In all, despite the pressures of the election and covid travel restrictions, we put three teams on the ground across the US. All spent weeks gaining the trust and cooperation of our contributors. This process required huge sensitivity and perseverance, from experienced and talented journalists, and finally allowed us to join up our data analysis with the stories of the people involved.
What can others learn from this project?
Serious concerns have emerged around a growing industry using big data, opaque algorithms and social media manipulation as a key tool in fighting political campaigns around the world.
We began to examine this subject in a previous investigation into UK-based political data firm Cambridge Analytica in 2017 and 2018, that resulted in a series of films including a lengthy undercover operation that won a Bafta, Emmy and Peabody.
In the field of political journalism, which is dominated by access to key figures and off-the-record sources, this project demonstrated an essential point: to hold power to account, reporters must be empowered to scrutinise big data.
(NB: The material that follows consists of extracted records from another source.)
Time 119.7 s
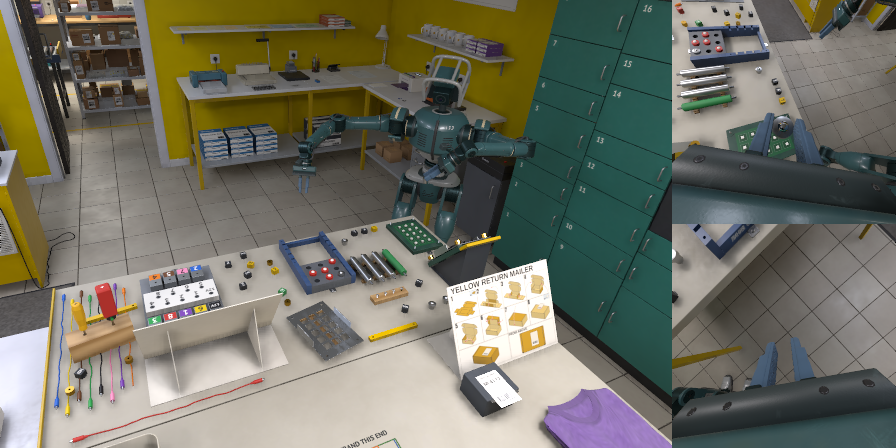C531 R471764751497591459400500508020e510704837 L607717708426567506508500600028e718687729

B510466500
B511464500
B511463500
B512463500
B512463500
Big data increasingly governs the lives of individuals, and algorithms determine how decisions are made. When used alongside social media its power is enormous, and can govern the direction of nations with huge consequences for many millions of people.
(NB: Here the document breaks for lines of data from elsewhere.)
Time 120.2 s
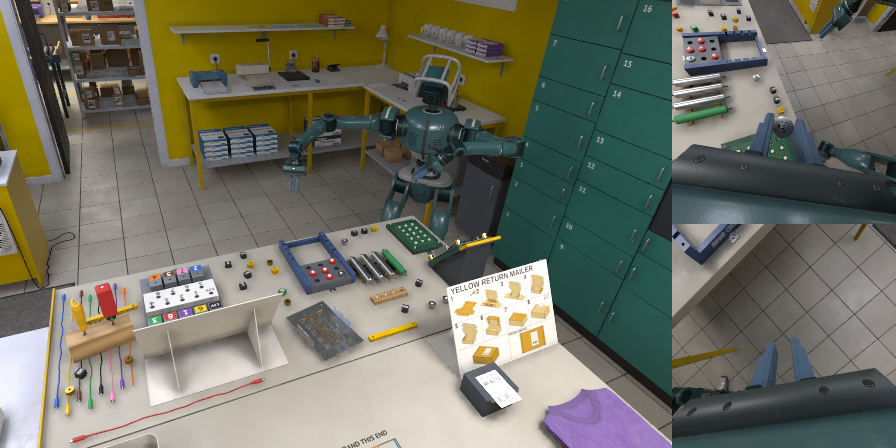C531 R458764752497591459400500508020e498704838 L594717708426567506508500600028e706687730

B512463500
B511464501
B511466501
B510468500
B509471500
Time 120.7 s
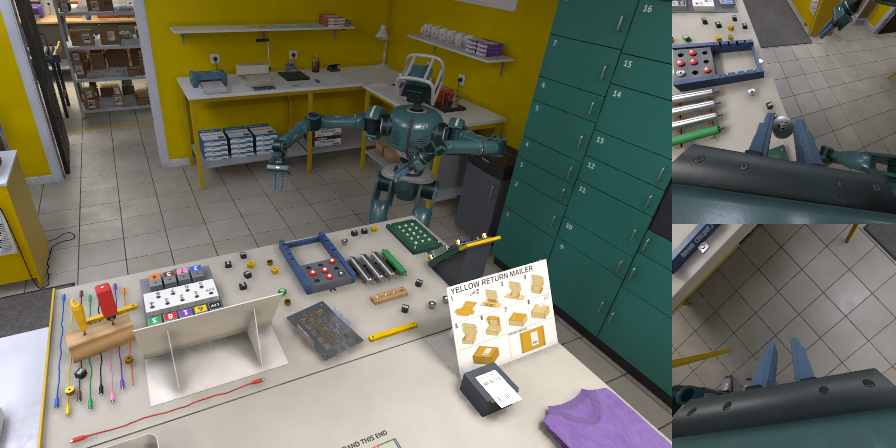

We believe the obtaining of the Trump campaign database is the first time the techniques of a modern data campaign have been fully exposed in this way. It uncovered material that answered questions as to how the campaign sought to manipulate the electorate – and exposed a blueprint for a divided America that still has serious ramifications today.
But it poses more questions. It’s vital for journalists to be able to interrogate the consequences of this on people’s lives and we hope our investigation contributes to the knowledge journalists, campaigners and the public have in this area, to protect the public interest.